Supreme Court of Georgia
Feb 13, 1952
208 Ga. 730 (Ga. 1952)

Opinion

17699.

ARGUED JANUARY 14, 1952.

DECIDED FEBRUARY 13, 1952.

Injunction. Before Judge Renfroe. Screven Superior Court. October 10, 1951.

W. C. Hawkins, for plaintiff.

Hilton Hilton, Curry Curry and Pierce Bros. for defendants.


1. An equitable petition seeking a decree of court declaring that, as against the defendant, a certain road and a described tract of land had been impliedly dedicated to the public, is not a case respecting title to land, which under the Constitution (Code, Ann., § 2-4902) must be brought in the county where the land lies.

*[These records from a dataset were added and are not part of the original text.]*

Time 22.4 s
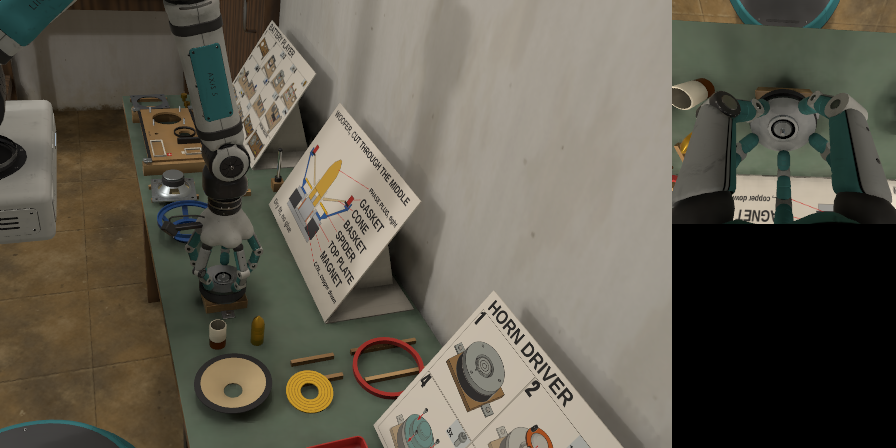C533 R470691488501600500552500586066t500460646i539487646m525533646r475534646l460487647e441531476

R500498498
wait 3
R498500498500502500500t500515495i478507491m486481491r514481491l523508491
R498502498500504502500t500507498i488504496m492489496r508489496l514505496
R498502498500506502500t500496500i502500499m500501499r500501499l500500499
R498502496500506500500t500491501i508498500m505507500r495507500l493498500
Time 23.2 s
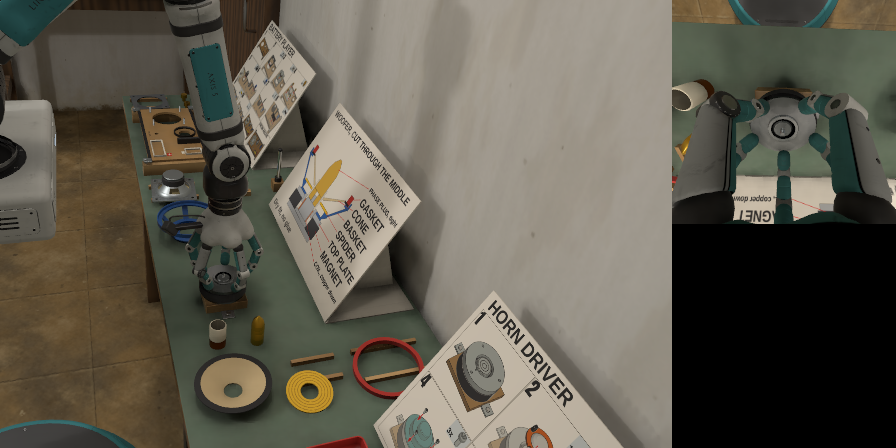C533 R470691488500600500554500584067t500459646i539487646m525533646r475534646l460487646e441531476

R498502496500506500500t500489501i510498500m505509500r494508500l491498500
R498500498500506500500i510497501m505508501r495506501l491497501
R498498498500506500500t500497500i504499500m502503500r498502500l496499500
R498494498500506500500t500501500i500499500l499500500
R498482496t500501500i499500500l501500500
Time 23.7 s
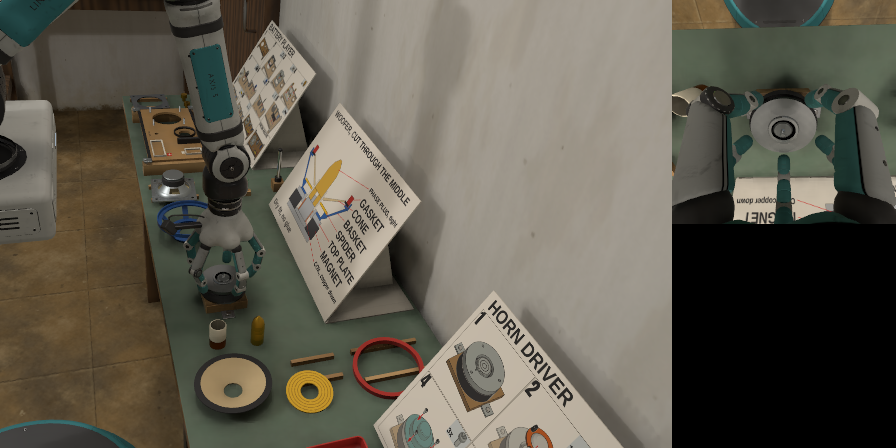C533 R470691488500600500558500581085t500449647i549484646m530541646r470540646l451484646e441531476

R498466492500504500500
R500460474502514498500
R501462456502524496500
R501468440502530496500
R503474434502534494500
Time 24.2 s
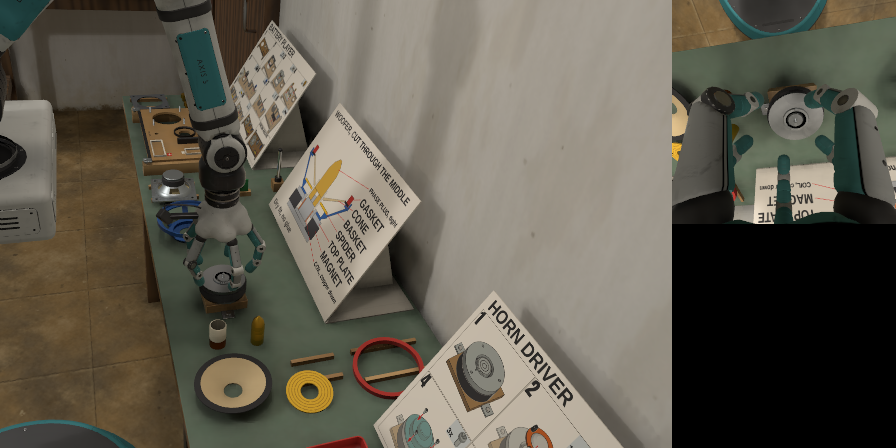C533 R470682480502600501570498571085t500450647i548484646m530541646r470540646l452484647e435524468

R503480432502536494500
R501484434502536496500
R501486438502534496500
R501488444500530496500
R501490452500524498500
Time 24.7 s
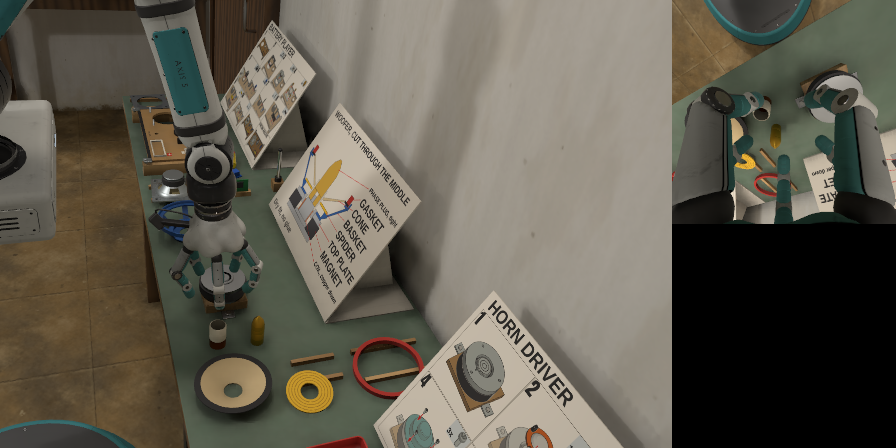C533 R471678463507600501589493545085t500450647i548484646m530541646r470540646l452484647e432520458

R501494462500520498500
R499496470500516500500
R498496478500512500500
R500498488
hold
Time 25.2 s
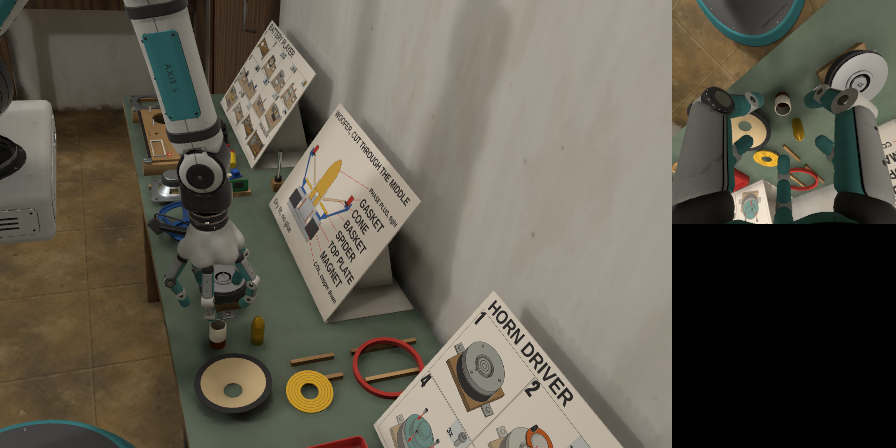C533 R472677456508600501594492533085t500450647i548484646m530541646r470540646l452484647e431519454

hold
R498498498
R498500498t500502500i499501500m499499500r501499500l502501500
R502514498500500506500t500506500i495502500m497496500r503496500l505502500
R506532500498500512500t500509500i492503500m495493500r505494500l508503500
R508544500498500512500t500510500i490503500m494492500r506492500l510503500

2. The petition for equitable relief, not praying for any substantial relief against the resident defendant, was properly dismissed on general demurrer of the resident and non-resident defendants.

No. 17699. ARGUED JANUARY 14, 1952 — DECIDED FEBRUARY 13, 1952.


This writ of error seeks the review of a judgment of the Superior Court of Screven County, dismissing an equitable petition on the ground that no substantial relief was prayed against the resident defendant. Screven County brought an equitable petition against Willie Reddy, a resident of that county, and Briar Creek Hunting and Fishing Club, a corporation created in Richmond County, with its office and place of business therein. The petition alleged: that the defendant corporation owned a large tract of land in Screven County adjacent to the confluence of Briar Creek and the Savannah River, with the exception of a landing tract of 5 acres more or less and a public road running through the club's property to the landing; that the public had enjoyed the use and benefit of the road and landing for more than 50 years, and, by reason of the public's long use of the road and landing tract without objections of the defendant corporation or its predecessors in title, the public has acquired a title by implied dedication to the road and the landing tract; that the defendant corporation claims title to the road and landing tract by virtue of a warranty deed dated December 18, 1941, and asserts the exclusive title and the right to the use and occupancy of the road and landing tract, which is in direct conflict with the rights of the county and the public, and that such corporation is now in possession of the landing tract and road; and that the defendant Reddy resides on this tract of land either as a renter, cropper, or caretaker of the defendant, and in conjunction with the defendant corporation has conspired to obstruct and has obstructed the public road leading to the landing tract, by erecting a locked gate which prevents the general public from using the road. The prayers were for a judgment enjoining the defendants from obstructing the road, and for a decree of court vesting title in the plaintiff to the landing tract.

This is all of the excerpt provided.